[dmarc-discuss] multiple from
doug.mtview at gmail.com
Wed Jul 17 04:57:05 PDT 2013
On Jul 16, 2013, at 8:46 PM, Roland Turner <roland.turner at trustsphere.com> wrote:
> On 07/17/2013 12:15 AM, Douglas Otis wrote:
>> From a specification standpoint, it seems odd to invalidate email from otherwise uninvolved domains that are technically RFC compliant. Wouldn't such specifications make the DMARC specification RFC ignorant? RFC5322 is a draft standard and RFC6854 is standards track. Requiring rejection of otherwise valid messages is hostile to those following standards.
> This viewpoint is incorrect and reflects an error in understanding that senders frequently make.
> An SMTP server (or the host that it runs on) is the property of a receiver. When a sender offers a message for delivery, the sender is asking the receiver to extend a delivery privilege, a privilege that the receiver is free to decline for any reason or for no reason.
Respect the rights of receivers over that of senders? Absolutely!
There remains a need to defend receivers, and that is a clear reality.
Asserting negative reputations against questionable DKIM domains carries significant risk because:
1) DKIM does not constrain message recipients.
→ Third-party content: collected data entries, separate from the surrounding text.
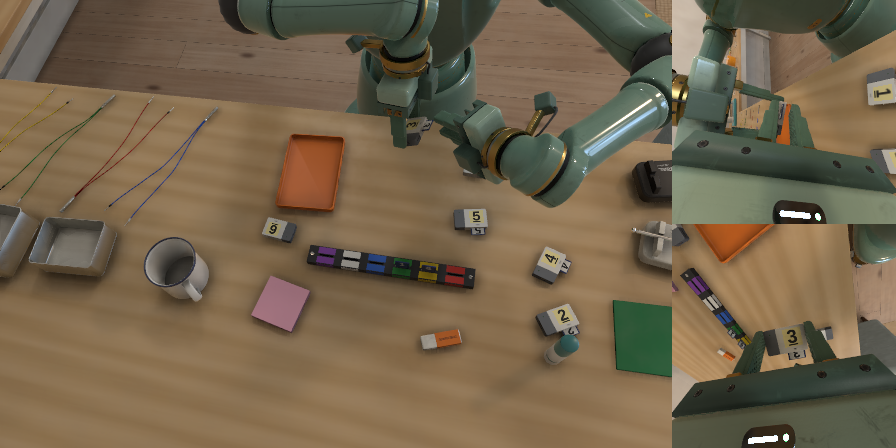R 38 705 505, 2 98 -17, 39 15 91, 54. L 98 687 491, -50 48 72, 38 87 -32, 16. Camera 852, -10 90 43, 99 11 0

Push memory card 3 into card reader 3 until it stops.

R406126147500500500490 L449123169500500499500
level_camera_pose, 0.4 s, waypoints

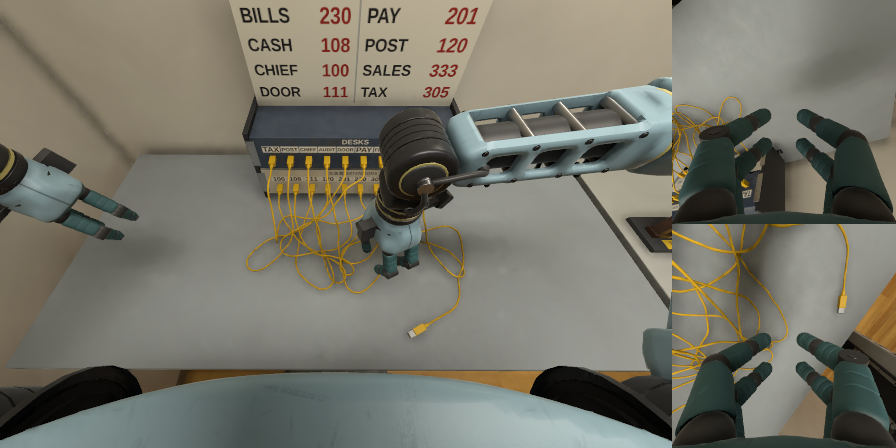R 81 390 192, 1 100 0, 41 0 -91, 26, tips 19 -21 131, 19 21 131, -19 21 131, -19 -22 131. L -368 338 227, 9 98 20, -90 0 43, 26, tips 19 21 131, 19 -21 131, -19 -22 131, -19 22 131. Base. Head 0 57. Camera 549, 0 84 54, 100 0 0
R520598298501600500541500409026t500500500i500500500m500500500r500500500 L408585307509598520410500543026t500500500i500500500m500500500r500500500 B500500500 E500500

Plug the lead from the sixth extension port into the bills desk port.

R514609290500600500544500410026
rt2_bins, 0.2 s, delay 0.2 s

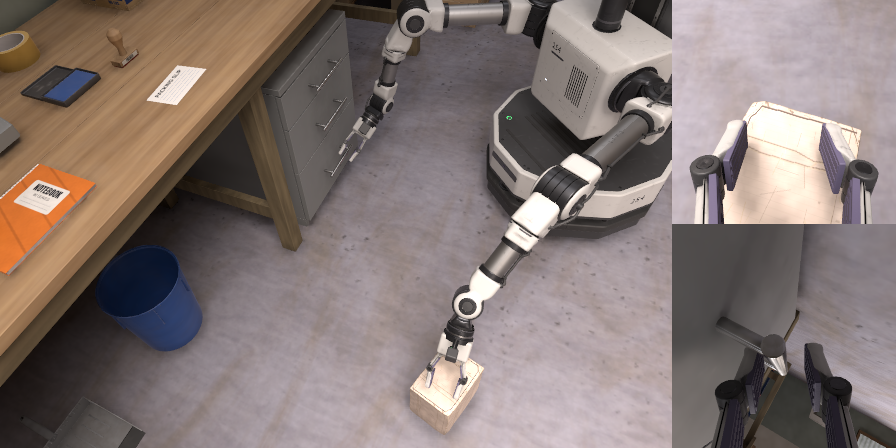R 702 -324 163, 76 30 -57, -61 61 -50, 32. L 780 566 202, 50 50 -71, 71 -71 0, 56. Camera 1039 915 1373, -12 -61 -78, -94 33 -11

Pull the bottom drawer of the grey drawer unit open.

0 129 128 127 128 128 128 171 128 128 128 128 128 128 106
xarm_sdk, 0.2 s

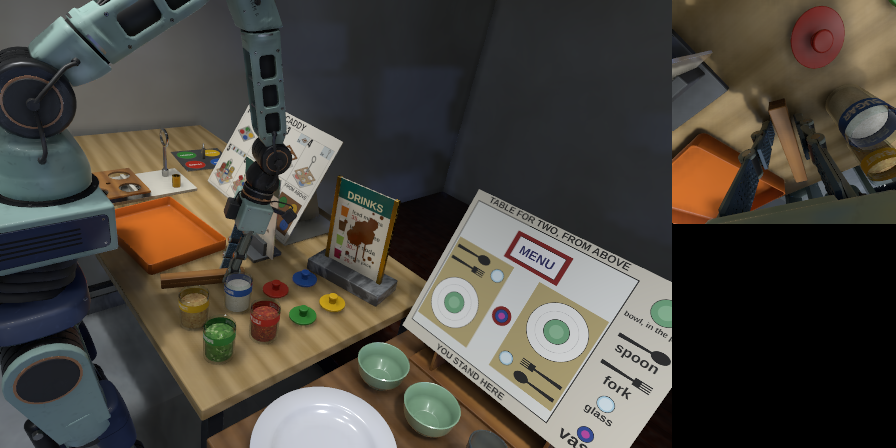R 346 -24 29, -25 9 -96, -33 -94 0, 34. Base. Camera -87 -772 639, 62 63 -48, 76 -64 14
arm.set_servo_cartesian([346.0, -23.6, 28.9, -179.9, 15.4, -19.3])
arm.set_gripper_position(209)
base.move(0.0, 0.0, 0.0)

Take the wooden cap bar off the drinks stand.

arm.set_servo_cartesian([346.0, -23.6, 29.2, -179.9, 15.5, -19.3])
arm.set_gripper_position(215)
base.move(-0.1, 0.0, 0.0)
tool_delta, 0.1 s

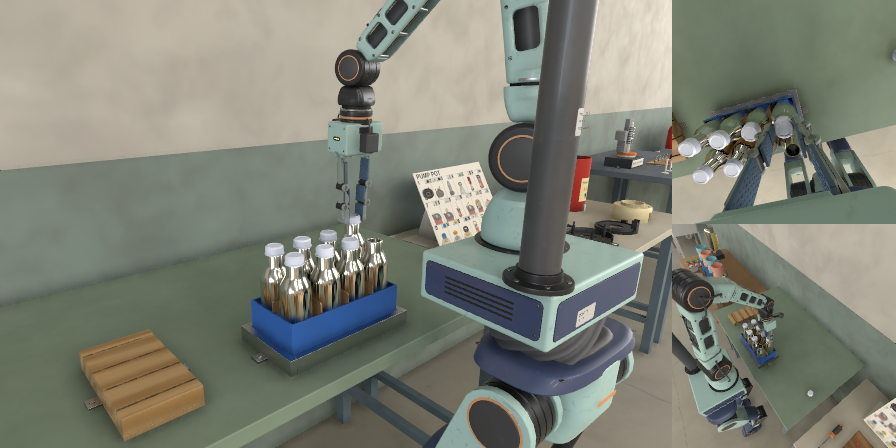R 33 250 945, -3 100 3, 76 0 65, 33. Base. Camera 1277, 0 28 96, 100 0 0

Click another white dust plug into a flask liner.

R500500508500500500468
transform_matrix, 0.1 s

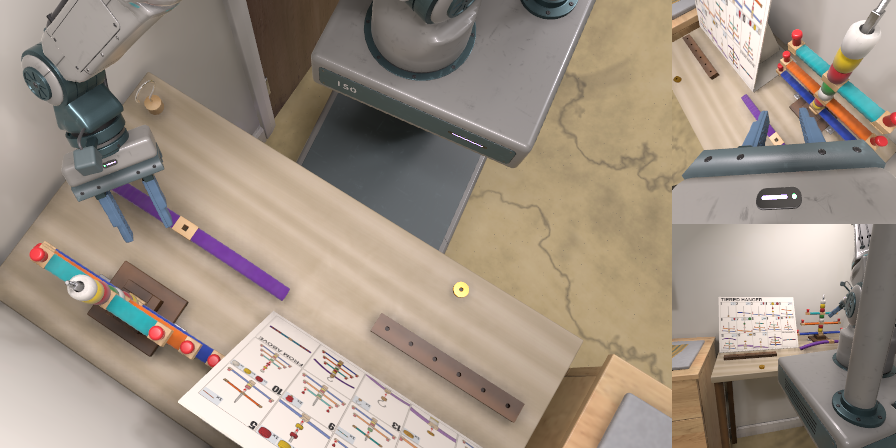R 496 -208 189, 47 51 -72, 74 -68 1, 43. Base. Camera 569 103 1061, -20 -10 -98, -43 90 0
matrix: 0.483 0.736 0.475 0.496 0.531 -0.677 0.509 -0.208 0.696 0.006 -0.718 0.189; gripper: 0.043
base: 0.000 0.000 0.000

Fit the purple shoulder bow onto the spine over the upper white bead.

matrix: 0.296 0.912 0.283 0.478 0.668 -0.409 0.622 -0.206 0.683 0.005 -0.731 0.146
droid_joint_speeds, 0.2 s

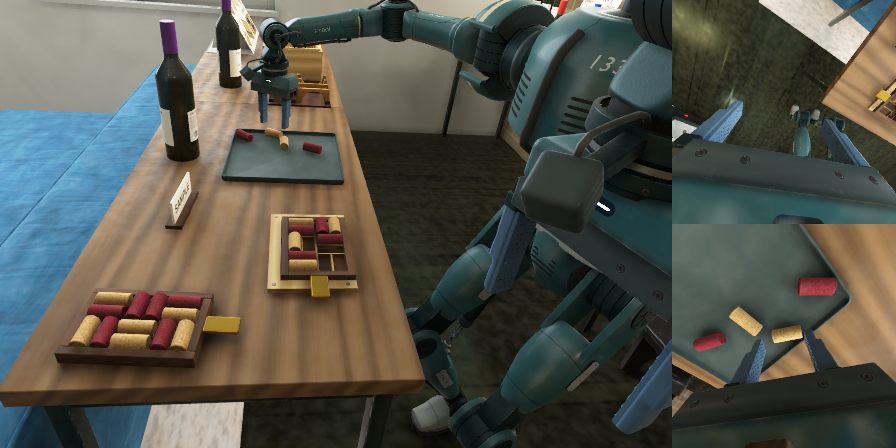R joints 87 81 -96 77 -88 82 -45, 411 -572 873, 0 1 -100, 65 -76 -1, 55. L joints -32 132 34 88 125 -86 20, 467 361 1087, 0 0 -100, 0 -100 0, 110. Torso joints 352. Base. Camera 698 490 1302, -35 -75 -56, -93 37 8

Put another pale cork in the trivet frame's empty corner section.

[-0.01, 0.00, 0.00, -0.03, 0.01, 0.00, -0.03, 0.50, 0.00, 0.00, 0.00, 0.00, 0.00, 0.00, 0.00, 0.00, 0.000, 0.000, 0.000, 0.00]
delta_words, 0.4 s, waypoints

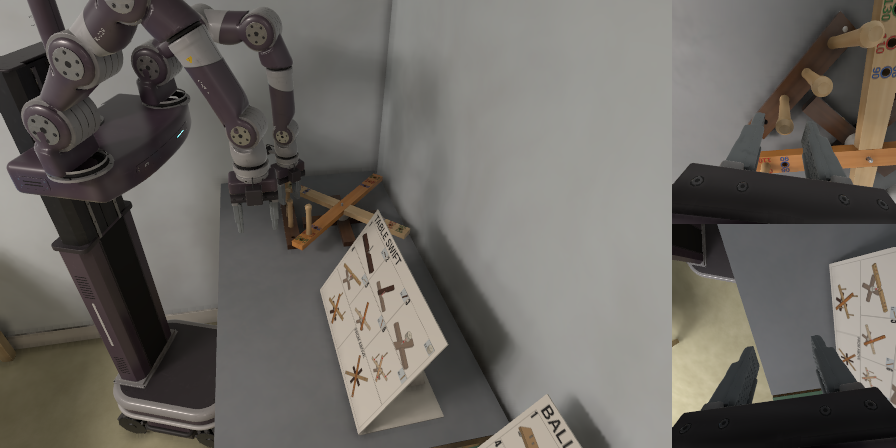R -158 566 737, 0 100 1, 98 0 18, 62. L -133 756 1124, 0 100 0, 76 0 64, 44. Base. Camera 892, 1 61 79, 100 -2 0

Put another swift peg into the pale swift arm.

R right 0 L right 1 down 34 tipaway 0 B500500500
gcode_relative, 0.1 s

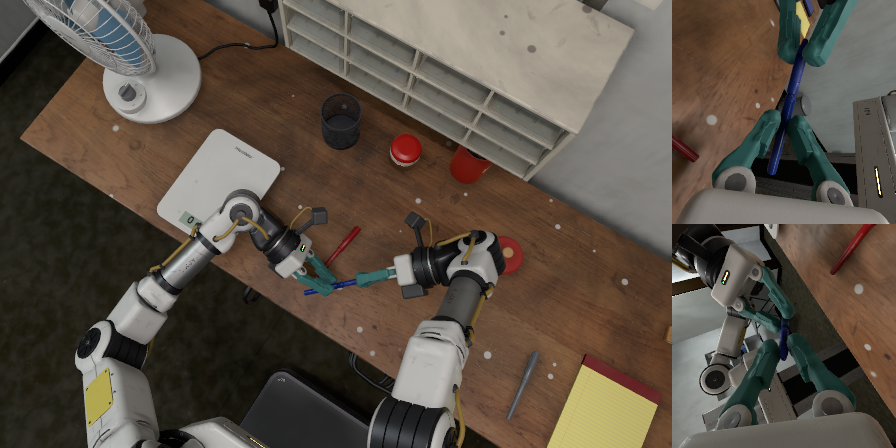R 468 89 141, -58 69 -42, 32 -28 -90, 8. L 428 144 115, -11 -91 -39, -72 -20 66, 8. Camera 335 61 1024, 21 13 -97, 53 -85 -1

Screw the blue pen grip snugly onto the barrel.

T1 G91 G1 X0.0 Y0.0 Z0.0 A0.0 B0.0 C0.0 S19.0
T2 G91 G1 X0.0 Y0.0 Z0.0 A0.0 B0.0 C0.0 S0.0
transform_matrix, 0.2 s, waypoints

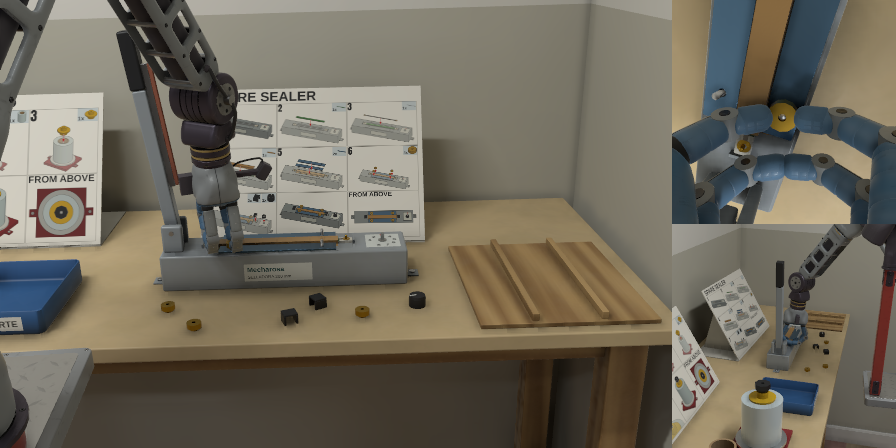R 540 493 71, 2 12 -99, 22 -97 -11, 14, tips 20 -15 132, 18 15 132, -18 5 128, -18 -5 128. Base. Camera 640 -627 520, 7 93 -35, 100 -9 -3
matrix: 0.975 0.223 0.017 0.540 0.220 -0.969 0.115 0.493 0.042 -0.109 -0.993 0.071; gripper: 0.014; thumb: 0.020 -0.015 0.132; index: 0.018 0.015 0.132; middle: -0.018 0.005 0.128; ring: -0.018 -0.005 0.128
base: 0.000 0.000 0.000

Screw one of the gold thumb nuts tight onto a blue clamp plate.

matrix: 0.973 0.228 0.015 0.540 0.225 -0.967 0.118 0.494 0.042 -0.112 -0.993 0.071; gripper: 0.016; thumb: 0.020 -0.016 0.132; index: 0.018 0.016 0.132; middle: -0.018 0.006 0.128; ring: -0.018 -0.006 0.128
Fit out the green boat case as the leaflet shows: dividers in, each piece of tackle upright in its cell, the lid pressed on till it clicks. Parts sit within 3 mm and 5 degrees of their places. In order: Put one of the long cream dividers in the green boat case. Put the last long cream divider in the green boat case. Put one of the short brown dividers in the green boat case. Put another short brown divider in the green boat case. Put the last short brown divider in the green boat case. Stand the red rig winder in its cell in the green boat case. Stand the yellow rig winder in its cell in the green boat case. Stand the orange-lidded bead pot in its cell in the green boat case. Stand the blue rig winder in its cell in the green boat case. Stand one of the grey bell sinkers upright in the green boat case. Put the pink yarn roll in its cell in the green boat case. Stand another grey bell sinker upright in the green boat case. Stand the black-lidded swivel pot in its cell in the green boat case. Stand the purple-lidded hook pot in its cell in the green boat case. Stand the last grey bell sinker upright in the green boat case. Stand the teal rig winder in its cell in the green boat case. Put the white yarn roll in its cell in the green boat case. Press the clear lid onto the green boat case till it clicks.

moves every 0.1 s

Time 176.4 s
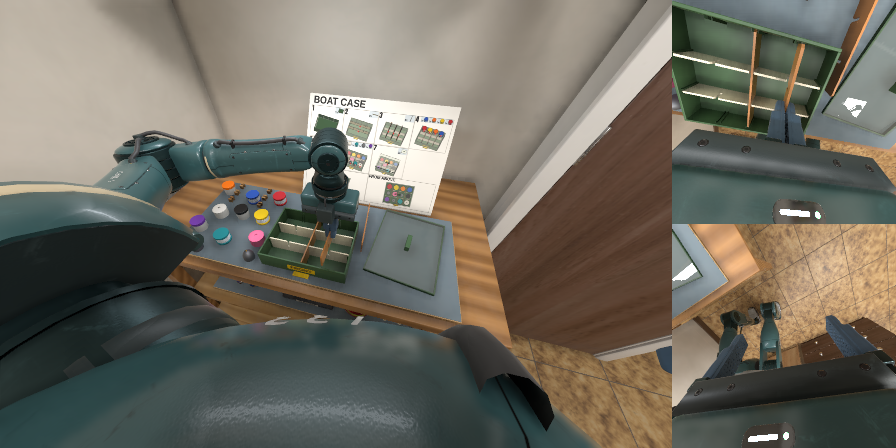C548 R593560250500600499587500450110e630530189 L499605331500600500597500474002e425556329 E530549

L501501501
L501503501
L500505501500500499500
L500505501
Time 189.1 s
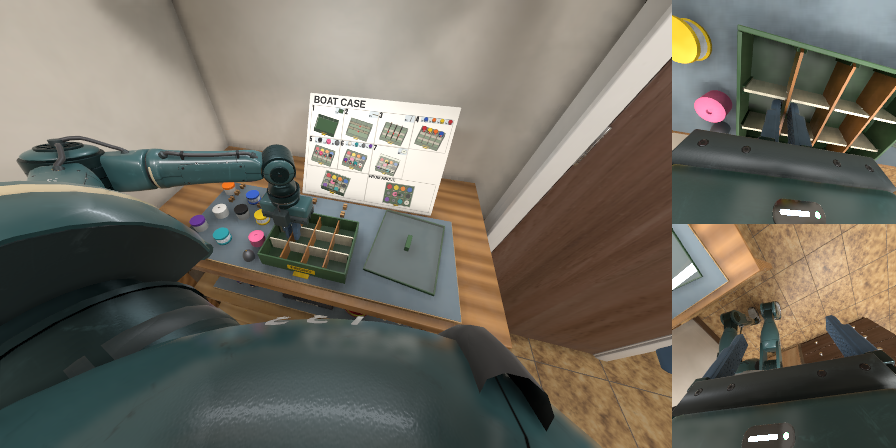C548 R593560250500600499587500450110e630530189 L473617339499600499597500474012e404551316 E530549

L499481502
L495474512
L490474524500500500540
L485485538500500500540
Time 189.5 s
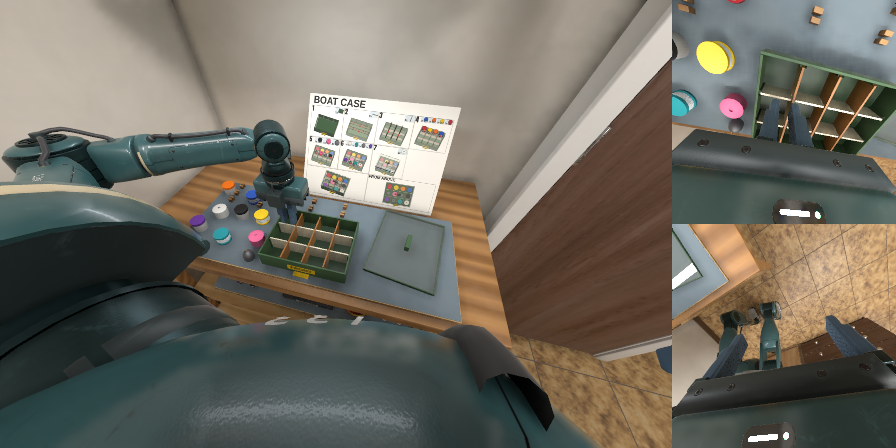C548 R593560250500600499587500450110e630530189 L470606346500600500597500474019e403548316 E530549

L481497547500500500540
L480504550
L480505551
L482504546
2) DKIM does not constrain the initiating servers.
3) DKIM does not constrain the entire message.
4) DKIM can be replayed by design.
While DKIM is ideal for BULK senders, DKIM completely ignores what is needed by third-parties to defend receivers.
On top of that, SPF expects receivers to make as many as 111 DNS transactions to resolve Return Path authorizations which may include un-cacheable macro expansions?
SPF macros are a rarely used option, when combined with DMARC, becomes an obligatory role for receivers on behalf of senders.
To be more compliant, DMARC now wishes to couple Return Path authorization with any number of DKIM signatures where alignment with either DKIM or the Return Path must be determined for each of the FROM email domain(s)?
Unlike Server Authentication where XMPP offers a good and workable example, DKIM, by its design, potentially permits abuse of receivers.
DMARC recommends acceptance using EITHER SPF or DKIM after checking policy at domain(s) above the public suffix.
DMARC does not deal with the issue created by RFC6854 which can be easily accommodated using the XMPP scheme of server authentication.
Add a scheme similar to that of ATPS, and this would represent a defendable lightweight system able to defend receivers that DMARC/DKIM/SPF is unable to accomplish. There remains a need to defend receivers this remains a clear reality.